Navio com hantavírus ia ficar no Funchal; destino está ainda por definir

O JM adiantou a notícia de que um navio de cruzeiro, no qual foi entretanto detectada a presença de hantavírus, tinha passagem prevista pelo Funchal a 12 de Maio. Trata-se do navio “Hondius”.  A Organização Mundial da Saúde e as autoridades espanholas realizarão uma nova avaliação por epidemiologistas no navio de cruzeiro, que está de quarentena em Cabo Verde, prevendo possível acolhimento do navio no arquipélago das Canárias.

Ao terminar uma reunião com um grupo de especialistas da Organização Mundial da Saúde (OMS) “acordou-se que esta tarde se fará uma inspecção do barco por uma equipa de epidemiologistas”, referiu o Ministério da Saúde espanhol, num comunicado.

“Esta intervenção está destinada a conhecer o estado das pessoas dentro do barco e poder saber se há mais pessoas com sintomas, e que contactos de alto risco ou baixo risco há.
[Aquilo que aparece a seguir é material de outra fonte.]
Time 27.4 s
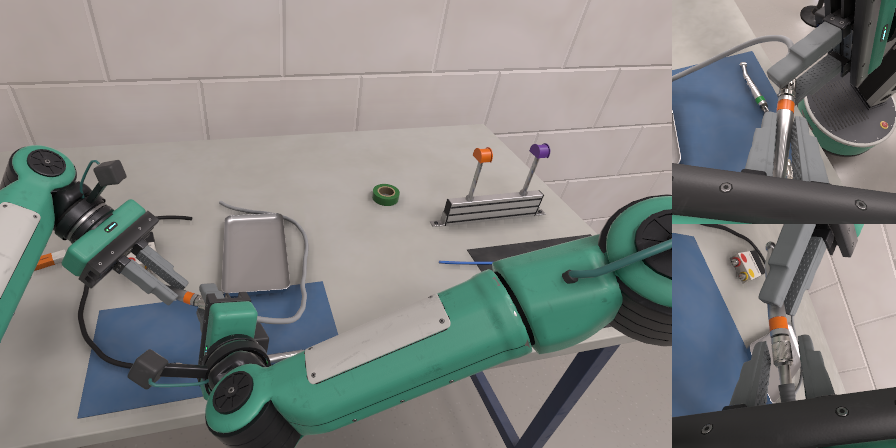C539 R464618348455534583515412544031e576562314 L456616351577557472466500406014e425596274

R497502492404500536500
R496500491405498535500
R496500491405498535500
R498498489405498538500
Isto vai ajudar às decisões sobre os processos de repatriação e rota do barco”, foi ainda dito.

Espanha propôs que sejam retirados do barco em Cabo Verde os passageiros com sintomas de infeção com hantavírus, assim como os contactos de alto risco, e que o cruzeiro inicie viagem rumo aos Países Baixos, de onde é a empresa proprietária do navio, e só faça escala nas Canárias se surgirem entretanto novas necessidades de atenção clínica, refere o JM/Lusa.

A OMS tinha já dito que o cruzeiro ia sair das águas de Cabo Verde e dirigir-se às Canárias, em Espanha, onde seria feita uma “investigação epidemiológica completa”

O presidente do governo regional das Canárias, Fernando Clavijo, considerou que deve ser dada resposta ao barco e aos passageiros no local em que se encontram, em Cabo Verde, e que depois o navio deve seguir para os Países Baixos, sem parar nas ilhas espanholas.

“Se não há perigo para as pessoas e estão estabilizadas, o razoável é que o barco não faça mais nenhuma etapa entre Cabo Verde e Canárias”, disse Clavijo.

“Se a Organização Mundial da Saúde quer outra coisa terá de o justificar porque obviamente é um assunto que nos preocupa muito. Não temos praticamente informação do vector de contágio”, disse, mencionando que qualquer atenção ou intervenção não deve ser feita “com todas as garantias para as pessoas que estão no barco, mas obviamente também para os habitantes das Canárias”.

O navio, com 149 pessoas de 23 nacionalidades fazia a rota entre Ushuaia, na Argentina, de onde saiu a 20 de Março, e as ilhas Canárias, com paragens no Atlântico Sul para turismo de observação da vida selvagem.

A OMS confirmou até agora dois casos de hantavírus no cruzeiro e cinco casos suspeitos.

Os dois casos confirmados são o de uma mulher que teve contacto próximo com o passageiro que morreu no dia 11 de Abril e o de um passageiro que foi retirado do navio e transportado para Joanesburgo, onde está em estado grave nos cuidados intensivos.

Os cinco casos suspeitos são os dois passageiros que morreram em 11 de Abril (um homem) e 02 de Maio (uma mulher) e três que estão a bordo com sintomas gastrointestinais e/ou febre alta, dois deles elementos da tripulação.

Os hantavírus podem passar de animais para humanos, geralmente quando as pessoas inalam poeira ou minúsculas partículas expelidas pela urina, fezes ou saliva de roedores infectados, particularmente em locais fechados ou mal ventilados.